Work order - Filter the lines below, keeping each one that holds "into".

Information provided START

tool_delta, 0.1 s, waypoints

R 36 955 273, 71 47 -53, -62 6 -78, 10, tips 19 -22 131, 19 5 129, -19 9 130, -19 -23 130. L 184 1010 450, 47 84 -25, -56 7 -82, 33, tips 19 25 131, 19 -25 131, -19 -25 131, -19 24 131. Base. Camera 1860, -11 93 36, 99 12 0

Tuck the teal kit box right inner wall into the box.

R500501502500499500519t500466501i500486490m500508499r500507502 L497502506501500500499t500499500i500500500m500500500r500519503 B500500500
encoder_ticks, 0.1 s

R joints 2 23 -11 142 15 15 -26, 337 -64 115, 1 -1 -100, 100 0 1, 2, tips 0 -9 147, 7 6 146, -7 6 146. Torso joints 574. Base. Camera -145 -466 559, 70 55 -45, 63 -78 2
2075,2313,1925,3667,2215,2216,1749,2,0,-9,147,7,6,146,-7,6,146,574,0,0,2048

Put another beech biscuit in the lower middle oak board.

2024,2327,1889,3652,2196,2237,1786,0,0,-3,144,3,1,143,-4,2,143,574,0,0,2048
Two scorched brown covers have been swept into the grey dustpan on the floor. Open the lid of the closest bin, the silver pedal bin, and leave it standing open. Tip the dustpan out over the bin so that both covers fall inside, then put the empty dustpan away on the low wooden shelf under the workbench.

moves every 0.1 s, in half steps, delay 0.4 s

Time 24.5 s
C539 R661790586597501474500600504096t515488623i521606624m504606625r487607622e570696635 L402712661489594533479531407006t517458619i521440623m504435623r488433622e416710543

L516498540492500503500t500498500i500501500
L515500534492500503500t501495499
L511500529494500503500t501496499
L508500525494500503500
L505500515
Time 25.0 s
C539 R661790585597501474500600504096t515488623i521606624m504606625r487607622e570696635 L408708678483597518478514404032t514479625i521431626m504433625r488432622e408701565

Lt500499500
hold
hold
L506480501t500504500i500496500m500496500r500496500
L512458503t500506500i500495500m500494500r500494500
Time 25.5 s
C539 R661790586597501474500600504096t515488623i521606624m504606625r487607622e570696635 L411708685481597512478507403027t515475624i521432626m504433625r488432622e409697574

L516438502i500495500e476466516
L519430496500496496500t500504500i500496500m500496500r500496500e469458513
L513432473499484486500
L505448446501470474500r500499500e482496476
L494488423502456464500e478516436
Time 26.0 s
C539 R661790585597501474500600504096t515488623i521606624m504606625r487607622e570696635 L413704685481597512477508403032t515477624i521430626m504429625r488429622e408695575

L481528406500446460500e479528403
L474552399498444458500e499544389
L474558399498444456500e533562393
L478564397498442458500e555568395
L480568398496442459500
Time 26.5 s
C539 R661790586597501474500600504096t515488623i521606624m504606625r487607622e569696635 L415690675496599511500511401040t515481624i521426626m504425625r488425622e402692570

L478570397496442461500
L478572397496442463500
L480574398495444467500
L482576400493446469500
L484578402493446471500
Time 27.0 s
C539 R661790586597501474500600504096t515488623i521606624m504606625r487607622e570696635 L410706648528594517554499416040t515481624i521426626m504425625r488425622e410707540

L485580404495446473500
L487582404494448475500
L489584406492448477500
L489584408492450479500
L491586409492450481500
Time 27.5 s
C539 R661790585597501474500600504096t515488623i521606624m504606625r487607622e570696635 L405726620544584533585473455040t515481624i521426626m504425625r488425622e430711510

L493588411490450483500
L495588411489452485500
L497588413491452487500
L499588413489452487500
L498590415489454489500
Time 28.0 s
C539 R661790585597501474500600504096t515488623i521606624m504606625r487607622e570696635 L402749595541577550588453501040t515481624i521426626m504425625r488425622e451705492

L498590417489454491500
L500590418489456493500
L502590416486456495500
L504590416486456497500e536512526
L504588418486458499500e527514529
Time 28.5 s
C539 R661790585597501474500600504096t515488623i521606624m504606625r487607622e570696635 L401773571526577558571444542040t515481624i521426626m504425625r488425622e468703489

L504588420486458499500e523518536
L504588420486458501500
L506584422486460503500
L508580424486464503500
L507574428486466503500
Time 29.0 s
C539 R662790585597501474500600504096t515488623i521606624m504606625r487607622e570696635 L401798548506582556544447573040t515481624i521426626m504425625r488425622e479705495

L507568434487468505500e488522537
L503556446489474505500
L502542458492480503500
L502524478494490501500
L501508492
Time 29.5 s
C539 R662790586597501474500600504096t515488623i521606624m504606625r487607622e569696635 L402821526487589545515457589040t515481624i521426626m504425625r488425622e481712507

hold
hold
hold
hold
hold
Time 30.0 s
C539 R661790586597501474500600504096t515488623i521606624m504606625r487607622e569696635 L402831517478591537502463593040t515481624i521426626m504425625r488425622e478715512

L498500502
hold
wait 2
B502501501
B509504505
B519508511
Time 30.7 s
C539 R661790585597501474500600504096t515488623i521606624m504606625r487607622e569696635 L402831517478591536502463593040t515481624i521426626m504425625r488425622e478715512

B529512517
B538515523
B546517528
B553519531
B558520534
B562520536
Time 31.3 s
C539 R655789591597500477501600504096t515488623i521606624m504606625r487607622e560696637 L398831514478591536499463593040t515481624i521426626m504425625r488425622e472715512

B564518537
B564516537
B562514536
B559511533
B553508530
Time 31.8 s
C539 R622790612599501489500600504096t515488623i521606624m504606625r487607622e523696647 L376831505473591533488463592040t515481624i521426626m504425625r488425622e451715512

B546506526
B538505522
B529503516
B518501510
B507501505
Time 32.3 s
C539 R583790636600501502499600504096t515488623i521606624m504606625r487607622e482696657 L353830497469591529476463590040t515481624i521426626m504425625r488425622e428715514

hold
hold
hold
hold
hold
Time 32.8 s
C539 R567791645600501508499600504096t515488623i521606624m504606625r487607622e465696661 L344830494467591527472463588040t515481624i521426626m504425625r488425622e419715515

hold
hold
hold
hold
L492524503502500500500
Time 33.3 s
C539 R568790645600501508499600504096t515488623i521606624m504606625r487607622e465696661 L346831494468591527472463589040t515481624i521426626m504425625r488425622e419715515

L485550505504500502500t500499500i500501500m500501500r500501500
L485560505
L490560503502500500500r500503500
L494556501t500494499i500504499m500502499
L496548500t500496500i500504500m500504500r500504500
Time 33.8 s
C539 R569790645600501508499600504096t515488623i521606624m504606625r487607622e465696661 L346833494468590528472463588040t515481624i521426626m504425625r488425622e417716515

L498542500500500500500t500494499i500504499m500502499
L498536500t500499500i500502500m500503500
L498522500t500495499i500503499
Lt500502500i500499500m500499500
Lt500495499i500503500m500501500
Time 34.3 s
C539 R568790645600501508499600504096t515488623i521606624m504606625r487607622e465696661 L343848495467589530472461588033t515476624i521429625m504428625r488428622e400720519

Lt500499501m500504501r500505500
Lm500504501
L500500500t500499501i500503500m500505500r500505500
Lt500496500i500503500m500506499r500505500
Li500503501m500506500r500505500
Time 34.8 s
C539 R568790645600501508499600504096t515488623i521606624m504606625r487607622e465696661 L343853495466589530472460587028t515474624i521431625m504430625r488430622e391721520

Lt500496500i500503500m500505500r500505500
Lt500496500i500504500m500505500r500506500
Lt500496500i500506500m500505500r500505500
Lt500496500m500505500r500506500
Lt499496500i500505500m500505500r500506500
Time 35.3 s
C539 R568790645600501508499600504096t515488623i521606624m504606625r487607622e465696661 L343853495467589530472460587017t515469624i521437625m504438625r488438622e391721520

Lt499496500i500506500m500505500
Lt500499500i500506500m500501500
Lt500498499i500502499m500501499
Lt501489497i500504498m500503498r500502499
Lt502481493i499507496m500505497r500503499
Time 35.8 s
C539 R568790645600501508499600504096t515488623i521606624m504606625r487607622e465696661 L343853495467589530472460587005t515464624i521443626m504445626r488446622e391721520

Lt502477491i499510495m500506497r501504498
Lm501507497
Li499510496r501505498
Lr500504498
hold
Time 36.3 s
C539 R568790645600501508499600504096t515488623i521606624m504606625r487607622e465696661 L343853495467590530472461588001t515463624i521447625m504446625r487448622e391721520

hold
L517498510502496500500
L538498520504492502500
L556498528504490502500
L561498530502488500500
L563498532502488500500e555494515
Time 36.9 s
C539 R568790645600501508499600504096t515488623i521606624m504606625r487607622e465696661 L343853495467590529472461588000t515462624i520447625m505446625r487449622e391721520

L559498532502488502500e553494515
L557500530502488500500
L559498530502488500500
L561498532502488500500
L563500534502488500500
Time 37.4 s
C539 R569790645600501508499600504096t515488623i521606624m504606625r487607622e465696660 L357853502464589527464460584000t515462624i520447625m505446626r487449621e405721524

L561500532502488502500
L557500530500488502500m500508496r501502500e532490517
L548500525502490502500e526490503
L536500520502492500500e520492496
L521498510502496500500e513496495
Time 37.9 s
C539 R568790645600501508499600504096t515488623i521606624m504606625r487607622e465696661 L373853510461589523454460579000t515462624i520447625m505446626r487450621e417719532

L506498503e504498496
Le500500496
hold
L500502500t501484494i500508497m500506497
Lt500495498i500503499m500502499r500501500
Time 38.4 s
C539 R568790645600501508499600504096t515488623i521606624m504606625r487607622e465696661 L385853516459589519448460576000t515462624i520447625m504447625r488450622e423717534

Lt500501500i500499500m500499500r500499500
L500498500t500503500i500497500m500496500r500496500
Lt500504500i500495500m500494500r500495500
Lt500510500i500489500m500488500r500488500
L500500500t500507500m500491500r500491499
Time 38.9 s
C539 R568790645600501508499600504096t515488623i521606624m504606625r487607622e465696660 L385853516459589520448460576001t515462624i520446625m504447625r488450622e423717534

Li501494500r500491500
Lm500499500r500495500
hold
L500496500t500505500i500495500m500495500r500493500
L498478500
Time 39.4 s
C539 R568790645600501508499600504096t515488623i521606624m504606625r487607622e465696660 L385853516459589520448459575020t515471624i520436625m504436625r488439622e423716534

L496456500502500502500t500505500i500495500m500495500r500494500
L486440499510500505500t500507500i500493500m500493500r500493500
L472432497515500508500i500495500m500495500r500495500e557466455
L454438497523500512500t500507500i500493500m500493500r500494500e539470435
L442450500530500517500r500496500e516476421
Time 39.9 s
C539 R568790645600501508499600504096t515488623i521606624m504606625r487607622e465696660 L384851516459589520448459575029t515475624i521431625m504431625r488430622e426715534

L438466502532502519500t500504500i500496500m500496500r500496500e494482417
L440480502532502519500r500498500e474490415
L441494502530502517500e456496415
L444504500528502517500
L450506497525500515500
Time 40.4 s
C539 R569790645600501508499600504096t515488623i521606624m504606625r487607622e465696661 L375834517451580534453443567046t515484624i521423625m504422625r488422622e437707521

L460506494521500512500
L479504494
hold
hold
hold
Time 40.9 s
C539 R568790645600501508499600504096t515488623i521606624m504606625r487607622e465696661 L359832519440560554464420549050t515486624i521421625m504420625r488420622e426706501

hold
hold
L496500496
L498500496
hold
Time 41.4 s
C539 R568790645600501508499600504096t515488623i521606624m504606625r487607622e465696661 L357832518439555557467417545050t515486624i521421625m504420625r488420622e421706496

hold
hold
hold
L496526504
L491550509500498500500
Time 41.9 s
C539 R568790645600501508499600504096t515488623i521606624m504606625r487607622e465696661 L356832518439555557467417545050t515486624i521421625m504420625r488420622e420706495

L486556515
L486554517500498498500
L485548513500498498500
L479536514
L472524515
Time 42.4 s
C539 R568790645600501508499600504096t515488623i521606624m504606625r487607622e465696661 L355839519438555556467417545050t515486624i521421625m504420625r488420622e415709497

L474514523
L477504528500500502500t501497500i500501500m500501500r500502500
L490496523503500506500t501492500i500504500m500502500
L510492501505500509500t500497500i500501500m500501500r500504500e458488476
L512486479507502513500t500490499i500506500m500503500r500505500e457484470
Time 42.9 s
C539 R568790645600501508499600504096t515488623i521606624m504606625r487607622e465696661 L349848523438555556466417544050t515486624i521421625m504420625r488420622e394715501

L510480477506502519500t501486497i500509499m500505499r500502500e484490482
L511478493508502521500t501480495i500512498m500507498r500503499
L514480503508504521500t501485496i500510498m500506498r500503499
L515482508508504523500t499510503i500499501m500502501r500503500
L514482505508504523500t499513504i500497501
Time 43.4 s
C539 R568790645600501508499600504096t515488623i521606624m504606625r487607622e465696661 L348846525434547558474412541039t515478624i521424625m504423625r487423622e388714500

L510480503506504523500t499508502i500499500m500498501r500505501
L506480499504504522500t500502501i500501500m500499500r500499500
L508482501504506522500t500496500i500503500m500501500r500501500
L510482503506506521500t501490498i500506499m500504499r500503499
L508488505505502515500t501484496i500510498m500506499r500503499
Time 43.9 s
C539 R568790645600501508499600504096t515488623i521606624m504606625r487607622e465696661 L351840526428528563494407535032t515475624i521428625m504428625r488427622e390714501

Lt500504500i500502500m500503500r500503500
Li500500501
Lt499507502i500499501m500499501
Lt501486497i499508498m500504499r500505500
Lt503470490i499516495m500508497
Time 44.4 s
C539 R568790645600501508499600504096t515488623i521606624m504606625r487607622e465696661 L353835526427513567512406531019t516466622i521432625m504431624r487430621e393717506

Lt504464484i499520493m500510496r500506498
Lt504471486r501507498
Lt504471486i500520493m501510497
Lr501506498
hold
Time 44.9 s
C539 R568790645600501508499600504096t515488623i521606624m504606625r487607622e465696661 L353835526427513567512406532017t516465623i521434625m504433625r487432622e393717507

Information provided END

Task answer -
Tuck the teal kit box right inner wall into the box.
Two scorched brown covers have been swept into the grey dustpan on the floor. Open the lid of the closest bin, the silver pedal bin, and leave it standing open. Tip the dustpan out over the bin so that both covers fall inside, then put the empty dustpan away on the low wooden shelf under the workbench.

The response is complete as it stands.